Prozessbevollmächtigte: Rechtsanwälte O, F-Straße, ...# Moers,

gegen

die B GmbH, vertr. d.d. GF, E-Straße, ...# Düsseldorf,

Beklagte,

Prozessbevollmächtigte: Rechtsanwälte Y, W-Straße, ...# Kalkar,

hat das Amtsgericht Düsseldorfim schriftlichen Verfahren mit einer Schriftsatzeinreichungsfrist bis zum 14.01.2021durch den Richter am Amtsgericht T

für Recht erkannt:

Die Beklagte wird verurteilt, an den Kläger 1116,00 Euro nebst Zinsen in Höhe von 5 Prozentpunkten über dem Basiszinssatz seit dem 10.07.2020 zu zahlen. Weiter wird die Beklagte verurteilt, den Kläger von vorgerichtlichen Rechtsanwaltskosten in Höhe von 201,71 Euro freizustellen.

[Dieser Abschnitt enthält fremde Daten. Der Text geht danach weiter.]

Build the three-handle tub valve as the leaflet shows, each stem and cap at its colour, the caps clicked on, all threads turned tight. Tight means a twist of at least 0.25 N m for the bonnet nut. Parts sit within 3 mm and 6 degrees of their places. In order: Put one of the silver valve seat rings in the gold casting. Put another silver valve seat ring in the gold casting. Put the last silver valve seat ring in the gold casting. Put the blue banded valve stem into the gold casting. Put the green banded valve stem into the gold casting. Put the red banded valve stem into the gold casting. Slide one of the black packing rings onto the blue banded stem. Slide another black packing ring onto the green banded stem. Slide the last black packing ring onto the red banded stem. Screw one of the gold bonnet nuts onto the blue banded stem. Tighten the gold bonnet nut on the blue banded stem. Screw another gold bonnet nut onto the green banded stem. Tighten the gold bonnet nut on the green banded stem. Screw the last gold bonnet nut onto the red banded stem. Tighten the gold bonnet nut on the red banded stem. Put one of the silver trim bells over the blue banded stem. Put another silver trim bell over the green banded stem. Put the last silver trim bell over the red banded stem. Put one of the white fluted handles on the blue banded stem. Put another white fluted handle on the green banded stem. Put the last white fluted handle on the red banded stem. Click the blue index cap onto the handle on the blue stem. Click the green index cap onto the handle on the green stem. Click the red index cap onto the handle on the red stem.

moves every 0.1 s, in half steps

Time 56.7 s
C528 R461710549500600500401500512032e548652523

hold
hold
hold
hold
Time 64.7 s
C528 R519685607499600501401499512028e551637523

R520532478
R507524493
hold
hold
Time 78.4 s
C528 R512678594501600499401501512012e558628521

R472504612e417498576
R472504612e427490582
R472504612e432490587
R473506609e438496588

Die Kosten des Rechtsstreits trägt die Beklagte.

Dieses Urteil ist vorläufig vollstreckbar. Die Beklagte kann die Vollstreckung abwenden durch Sicherheitsleistung in Höhe von 110% des vollstreckbaren Betrags, wenn nicht die Beklagte vor der Vollstreckung Sicherheit in Höhe von 110% des jeweils zu vollstreckenden Betrags leistet.

Tatbestand

Der Kläger buchte für sich und seine Familie bei der Beklagten eine Pauschalreise nach Mallorca für den Zeitraum vom 17.07.2020 bis zum 31.07.2020 zu einem Gesamtpreis von 5644 €. Der Beklagte leistete eine fällige Anzahlung i.H.v. 1116 €.

Mit E-Mail vom 10.06.2020 trat der Kläger vom Reisevertrag zurück und verwies auf seine kostenfreie Stornierungsmöglichkeit. Gemäß der Vertragsbedingungen der Beklagten ist bei einer Stornierung innerhalb des hier gegebenen Zeitraums vor Reisebeginn eine Entschädigung i.H.v. 25 % des Reisepreises zu leisten.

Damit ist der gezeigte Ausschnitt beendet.